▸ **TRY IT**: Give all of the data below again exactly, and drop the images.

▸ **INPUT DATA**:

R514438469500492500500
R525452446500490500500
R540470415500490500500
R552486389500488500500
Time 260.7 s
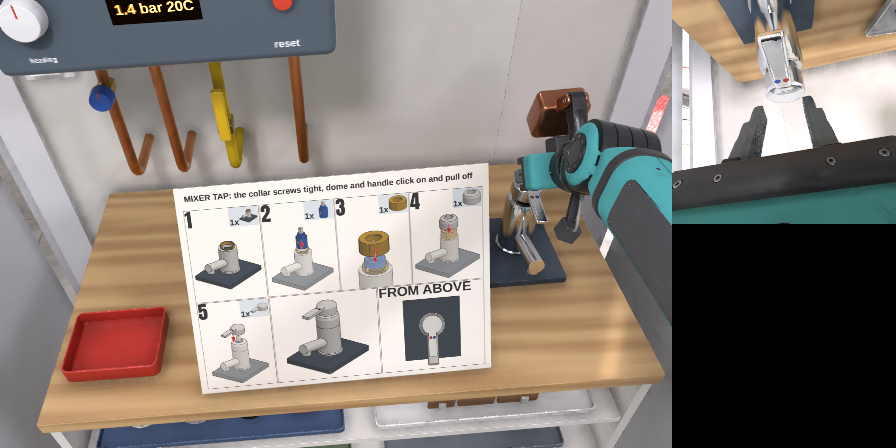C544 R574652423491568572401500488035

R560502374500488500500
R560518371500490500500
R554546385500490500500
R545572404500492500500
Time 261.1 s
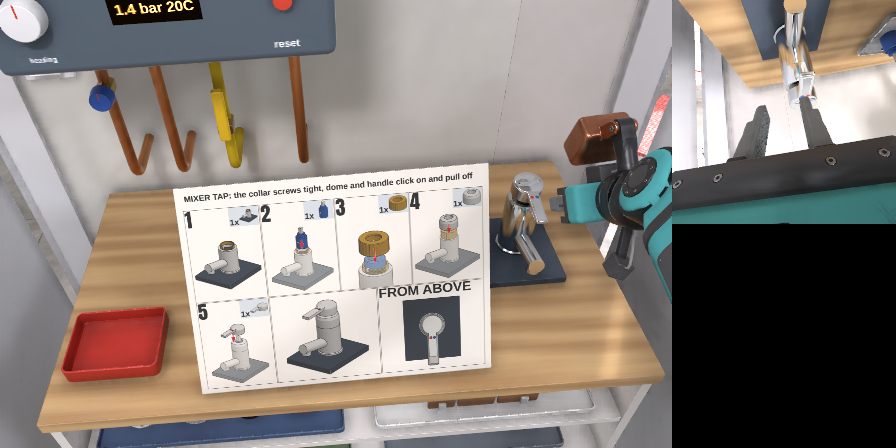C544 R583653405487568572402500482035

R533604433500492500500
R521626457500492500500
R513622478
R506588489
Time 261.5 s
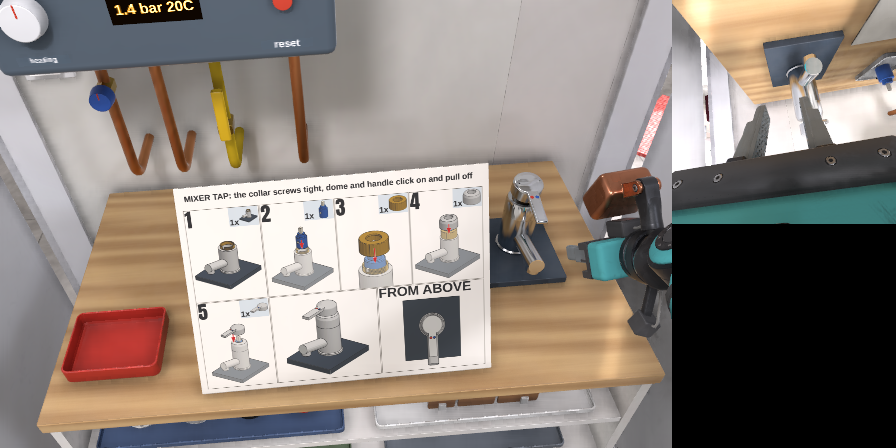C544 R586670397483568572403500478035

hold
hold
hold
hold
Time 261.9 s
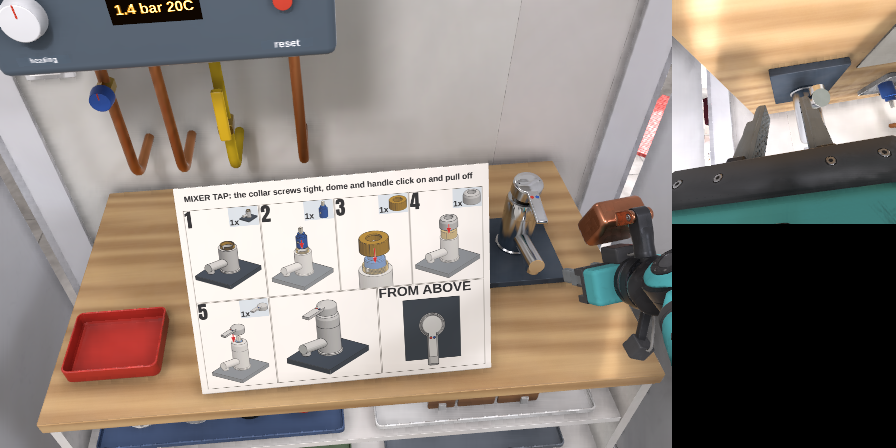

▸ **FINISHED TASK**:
R514438469500492500500
R525452446500490500500
R540470415500490500500
R552486389500488500500
Time 260.7 s
C544 R574652423491568572401500488035

R560502374500488500500
R560518371500490500500
R554546385500490500500
R545572404500492500500
Time 261.1 s
C544 R583653405487568572402500482035

R533604433500492500500
R521626457500492500500
R513622478
R506588489
Time 261.5 s
C544 R586670397483568572403500478035

hold
hold
hold
hold
Time 261.9 s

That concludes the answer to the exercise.